O visitante tomou fôlego para nova investida:
— O senhor vai se orgulhar de Curió depois que nosso empreendimento finalizar as obras, Seu Prefeito. Serão casas de alto padrão, hotéis, urbanização, asfaltamento, e o mais importante será o aeroporto pequeno que imaginamos para vocês. Ao lado da Prefeitura já definimos um hospital e uma escola.
— Olha, acho que não dá pra alguém se orgulhar mais de um lugar, do que eu me orgulho desta cidade. Nasci aqui. Meus avós foram os primeiros moradores de Curió.
— Pois bem, vai se sentir satisfeito de ter feito parte da história do progresso deste lugar!
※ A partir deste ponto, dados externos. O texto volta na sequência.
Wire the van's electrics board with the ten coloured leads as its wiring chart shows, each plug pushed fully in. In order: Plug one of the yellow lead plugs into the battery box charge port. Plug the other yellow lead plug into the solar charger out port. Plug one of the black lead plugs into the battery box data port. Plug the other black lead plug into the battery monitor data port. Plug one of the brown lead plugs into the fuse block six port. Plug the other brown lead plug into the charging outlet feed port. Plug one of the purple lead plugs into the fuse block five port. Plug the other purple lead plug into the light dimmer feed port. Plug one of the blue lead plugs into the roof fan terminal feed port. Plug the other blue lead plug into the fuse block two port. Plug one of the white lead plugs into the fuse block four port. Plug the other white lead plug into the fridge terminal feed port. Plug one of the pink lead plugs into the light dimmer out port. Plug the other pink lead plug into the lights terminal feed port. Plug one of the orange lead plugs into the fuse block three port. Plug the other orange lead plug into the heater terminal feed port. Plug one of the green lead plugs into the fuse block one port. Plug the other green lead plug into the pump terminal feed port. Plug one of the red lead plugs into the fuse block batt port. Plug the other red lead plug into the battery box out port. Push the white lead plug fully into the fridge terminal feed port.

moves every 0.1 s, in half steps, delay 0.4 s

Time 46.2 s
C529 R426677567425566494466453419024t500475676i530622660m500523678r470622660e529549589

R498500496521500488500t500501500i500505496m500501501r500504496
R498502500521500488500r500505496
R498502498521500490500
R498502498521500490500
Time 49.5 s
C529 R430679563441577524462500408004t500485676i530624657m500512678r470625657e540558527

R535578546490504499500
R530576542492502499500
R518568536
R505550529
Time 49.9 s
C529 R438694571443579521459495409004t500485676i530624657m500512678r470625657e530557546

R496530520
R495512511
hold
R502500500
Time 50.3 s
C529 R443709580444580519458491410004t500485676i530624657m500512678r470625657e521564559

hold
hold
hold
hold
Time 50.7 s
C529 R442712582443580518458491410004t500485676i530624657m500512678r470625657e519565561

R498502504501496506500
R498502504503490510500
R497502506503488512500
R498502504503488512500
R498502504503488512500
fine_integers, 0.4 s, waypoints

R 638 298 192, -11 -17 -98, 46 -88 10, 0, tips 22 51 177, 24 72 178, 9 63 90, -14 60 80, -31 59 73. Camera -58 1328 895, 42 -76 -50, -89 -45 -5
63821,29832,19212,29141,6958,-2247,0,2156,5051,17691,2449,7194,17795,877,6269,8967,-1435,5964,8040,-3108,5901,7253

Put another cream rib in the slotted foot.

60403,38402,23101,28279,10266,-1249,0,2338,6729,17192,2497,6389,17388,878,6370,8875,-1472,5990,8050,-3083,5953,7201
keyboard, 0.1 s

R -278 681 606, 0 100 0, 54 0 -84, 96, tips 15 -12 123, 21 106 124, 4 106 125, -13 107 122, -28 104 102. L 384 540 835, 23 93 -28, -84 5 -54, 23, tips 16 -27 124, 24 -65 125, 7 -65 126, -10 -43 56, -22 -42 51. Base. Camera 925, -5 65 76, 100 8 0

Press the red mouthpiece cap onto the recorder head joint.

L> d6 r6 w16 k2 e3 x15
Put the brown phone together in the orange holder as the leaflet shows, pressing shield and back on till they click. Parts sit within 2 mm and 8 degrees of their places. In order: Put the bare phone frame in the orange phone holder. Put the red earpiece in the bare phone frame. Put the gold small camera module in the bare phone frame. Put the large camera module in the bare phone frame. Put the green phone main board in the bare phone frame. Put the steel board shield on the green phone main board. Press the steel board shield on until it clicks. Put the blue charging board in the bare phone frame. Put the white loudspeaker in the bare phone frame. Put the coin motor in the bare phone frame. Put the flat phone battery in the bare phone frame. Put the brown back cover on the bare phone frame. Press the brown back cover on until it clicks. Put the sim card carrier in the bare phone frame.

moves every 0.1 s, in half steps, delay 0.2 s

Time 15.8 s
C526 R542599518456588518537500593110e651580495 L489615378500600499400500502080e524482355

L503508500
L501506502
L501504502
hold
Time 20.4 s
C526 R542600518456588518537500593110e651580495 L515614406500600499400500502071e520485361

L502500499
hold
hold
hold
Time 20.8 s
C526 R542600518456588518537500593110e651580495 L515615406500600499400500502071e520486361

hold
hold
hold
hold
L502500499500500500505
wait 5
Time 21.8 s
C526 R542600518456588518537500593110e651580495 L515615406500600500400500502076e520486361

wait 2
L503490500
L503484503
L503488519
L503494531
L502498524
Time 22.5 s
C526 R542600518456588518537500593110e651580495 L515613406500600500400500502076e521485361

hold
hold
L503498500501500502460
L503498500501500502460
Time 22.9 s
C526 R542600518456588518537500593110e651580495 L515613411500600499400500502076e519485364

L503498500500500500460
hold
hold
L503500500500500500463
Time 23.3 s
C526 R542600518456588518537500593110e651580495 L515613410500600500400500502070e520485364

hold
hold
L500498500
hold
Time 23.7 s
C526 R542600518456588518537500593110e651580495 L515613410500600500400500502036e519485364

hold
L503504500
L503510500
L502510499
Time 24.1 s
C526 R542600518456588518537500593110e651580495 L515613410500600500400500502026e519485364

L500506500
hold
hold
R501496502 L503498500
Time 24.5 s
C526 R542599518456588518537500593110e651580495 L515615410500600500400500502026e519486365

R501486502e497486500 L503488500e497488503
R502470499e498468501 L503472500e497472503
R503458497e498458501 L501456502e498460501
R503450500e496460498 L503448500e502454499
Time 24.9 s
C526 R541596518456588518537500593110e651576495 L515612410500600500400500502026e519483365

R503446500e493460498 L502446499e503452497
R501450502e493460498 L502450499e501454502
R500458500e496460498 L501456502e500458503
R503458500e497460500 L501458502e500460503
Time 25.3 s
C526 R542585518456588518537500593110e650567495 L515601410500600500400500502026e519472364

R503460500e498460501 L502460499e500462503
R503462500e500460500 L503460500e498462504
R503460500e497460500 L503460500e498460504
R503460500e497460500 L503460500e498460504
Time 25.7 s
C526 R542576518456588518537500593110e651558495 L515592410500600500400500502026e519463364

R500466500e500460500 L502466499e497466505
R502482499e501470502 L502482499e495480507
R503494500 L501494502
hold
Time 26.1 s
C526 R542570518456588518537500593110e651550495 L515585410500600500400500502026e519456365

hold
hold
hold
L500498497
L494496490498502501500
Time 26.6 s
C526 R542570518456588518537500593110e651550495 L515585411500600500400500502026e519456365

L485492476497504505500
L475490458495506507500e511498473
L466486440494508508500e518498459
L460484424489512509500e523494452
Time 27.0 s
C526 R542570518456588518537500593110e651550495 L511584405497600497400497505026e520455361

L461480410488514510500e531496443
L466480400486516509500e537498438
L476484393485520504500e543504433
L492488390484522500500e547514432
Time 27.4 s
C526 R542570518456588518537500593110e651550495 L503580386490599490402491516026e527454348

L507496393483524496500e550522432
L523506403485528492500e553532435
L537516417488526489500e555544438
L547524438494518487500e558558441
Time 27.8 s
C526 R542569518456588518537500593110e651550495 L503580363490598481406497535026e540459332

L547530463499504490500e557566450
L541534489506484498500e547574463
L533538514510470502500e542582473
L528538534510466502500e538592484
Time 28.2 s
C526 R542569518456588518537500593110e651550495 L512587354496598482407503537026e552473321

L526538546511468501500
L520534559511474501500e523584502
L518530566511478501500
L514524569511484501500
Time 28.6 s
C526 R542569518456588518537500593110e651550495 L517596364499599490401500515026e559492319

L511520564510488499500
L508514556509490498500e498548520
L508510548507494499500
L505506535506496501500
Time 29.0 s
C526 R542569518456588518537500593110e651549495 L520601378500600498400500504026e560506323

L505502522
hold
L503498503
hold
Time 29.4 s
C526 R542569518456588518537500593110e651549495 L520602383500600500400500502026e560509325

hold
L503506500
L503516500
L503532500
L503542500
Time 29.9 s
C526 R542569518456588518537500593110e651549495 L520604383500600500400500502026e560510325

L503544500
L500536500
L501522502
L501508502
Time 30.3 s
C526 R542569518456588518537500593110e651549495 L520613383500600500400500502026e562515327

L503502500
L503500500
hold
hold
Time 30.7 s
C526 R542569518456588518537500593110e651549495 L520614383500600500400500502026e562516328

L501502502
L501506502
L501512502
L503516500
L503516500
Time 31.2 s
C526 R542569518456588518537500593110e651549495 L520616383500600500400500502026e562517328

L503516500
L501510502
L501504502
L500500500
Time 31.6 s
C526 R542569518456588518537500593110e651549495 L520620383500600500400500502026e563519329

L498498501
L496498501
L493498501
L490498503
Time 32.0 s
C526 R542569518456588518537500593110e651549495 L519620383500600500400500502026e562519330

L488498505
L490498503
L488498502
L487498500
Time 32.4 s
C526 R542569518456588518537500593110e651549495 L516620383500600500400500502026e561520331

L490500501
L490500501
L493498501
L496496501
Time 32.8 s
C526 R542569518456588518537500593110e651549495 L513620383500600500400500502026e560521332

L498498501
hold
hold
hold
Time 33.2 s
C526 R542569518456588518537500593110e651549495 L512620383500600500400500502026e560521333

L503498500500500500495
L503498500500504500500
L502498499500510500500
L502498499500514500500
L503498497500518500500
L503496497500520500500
— Sabe de uma coisa Seu Junqueira? Temos aqui 841 habitantes, e já estou contando com a barriga da Dona Justa, professora de matemática. Essas 841 pessoas são meus amigos, e eleitores. Não preciso e nem nunca precisei dar nada pra eles que não fosse segurança de que uma coisa dessas jamais acontecesse aqui. Sabe o que este povo quer? Sossego. É uma gente honesta que só vendo! Eles trabalham muito, de sol a sol, e quando chegam em casa, depois do banho, muitos vão pro salão da capelinha jogar um carteado e conversar assuntos de família. Sim, quase todo mundo aqui é parente entre si. Somos uma cambada de irmãos, isso sim. De modo que nada acontece em Curió se não tiver apoio de todo mundo. Até as crianças, nossos futuros eleitores, dão opinião aqui na cidade, afinal o lugar vai ser administrado por eles, um dia.
O visitante estava perplexo:
— Mas, Seu Prefeito, ainda nem ouviu minha proposta para dizer “não”. Eu quero oferecer para o senhor...
— Já escuitei o suficiente. A conversa está acabada. A coisa melhor que o senhor pode me oferecer é um adeus. É melhor o senhor ir logo pro Elisberto porque ele não atende estranho depois que escurece. Ah, e amanhã cedo o carro da prefeitura vai deixar o senhor em Messejana. Vai ser um prazer, moço. – Disse e saiu da sala porque apesar de ser final de tarde, lá dentro estava um forno.... e, já estava na hora da janta.